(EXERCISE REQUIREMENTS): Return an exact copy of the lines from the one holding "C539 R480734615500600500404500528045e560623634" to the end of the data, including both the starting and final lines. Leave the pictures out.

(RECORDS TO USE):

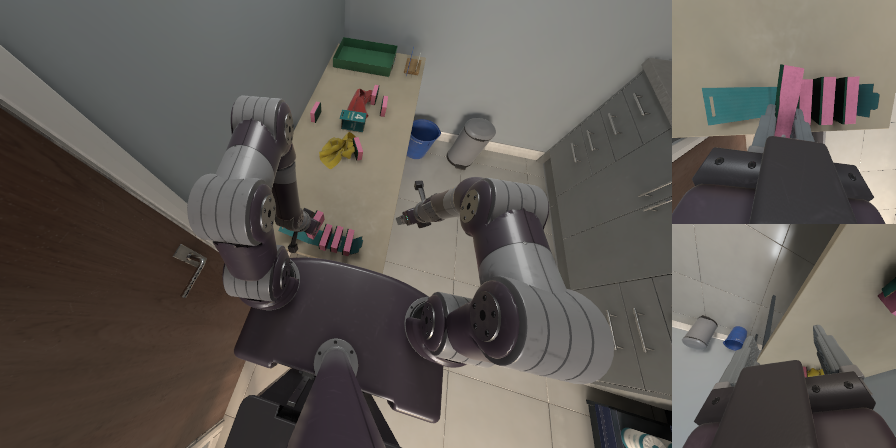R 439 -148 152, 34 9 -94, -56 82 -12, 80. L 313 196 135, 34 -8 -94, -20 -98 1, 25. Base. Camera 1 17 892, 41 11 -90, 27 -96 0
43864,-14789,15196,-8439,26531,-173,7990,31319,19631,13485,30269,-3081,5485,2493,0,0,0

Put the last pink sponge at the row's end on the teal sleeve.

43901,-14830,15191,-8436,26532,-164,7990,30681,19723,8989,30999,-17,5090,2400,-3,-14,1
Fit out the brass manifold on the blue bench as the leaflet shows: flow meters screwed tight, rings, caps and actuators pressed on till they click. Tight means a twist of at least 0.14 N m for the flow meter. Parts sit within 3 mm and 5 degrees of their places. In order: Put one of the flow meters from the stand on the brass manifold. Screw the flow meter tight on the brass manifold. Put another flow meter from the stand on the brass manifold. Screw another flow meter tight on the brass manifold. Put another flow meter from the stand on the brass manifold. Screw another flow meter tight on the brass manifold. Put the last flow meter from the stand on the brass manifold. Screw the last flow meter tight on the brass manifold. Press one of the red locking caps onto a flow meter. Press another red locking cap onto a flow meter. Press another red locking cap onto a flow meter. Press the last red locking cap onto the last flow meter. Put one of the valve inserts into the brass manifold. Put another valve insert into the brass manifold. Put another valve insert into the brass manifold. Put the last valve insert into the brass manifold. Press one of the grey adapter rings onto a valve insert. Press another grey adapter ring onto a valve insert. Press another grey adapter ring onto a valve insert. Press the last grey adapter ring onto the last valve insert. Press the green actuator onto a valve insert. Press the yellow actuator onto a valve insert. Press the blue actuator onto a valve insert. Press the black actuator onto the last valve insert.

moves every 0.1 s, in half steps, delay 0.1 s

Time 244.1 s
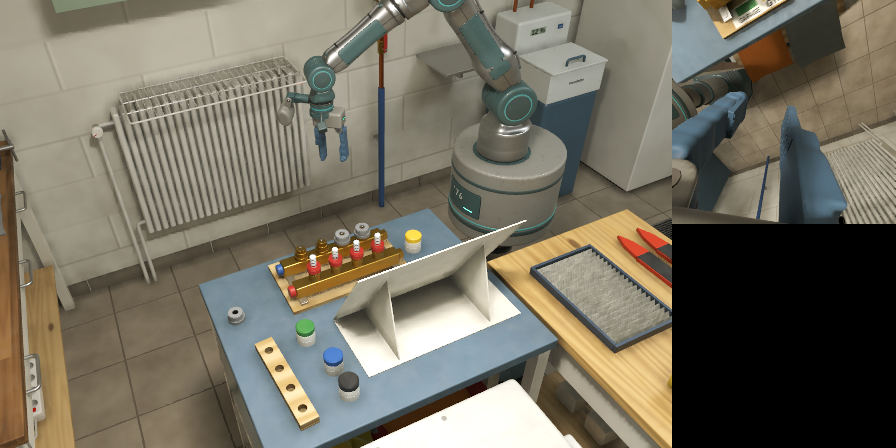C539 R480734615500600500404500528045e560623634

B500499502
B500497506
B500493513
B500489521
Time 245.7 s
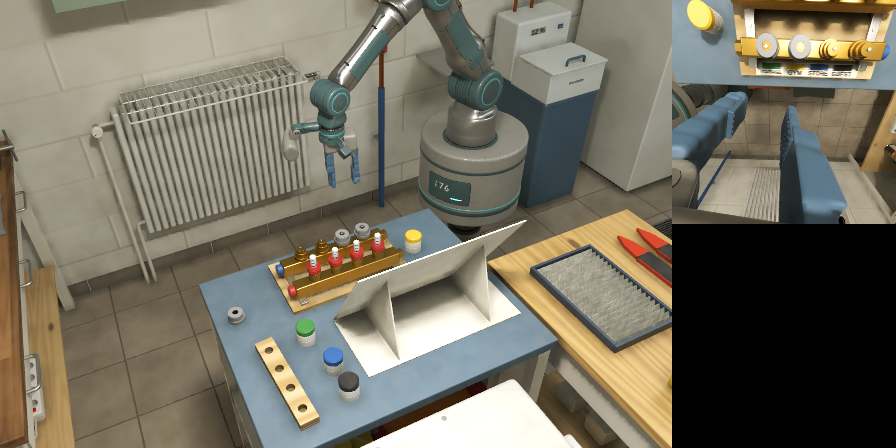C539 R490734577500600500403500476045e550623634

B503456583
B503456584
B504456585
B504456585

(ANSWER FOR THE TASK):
C539 R480734615500600500404500528045e560623634

B500499502
B500497506
B500493513
B500489521
Time 245.7 s
C539 R490734577500600500403500476045e550623634

B503456583
B503456584
B504456585
B504456585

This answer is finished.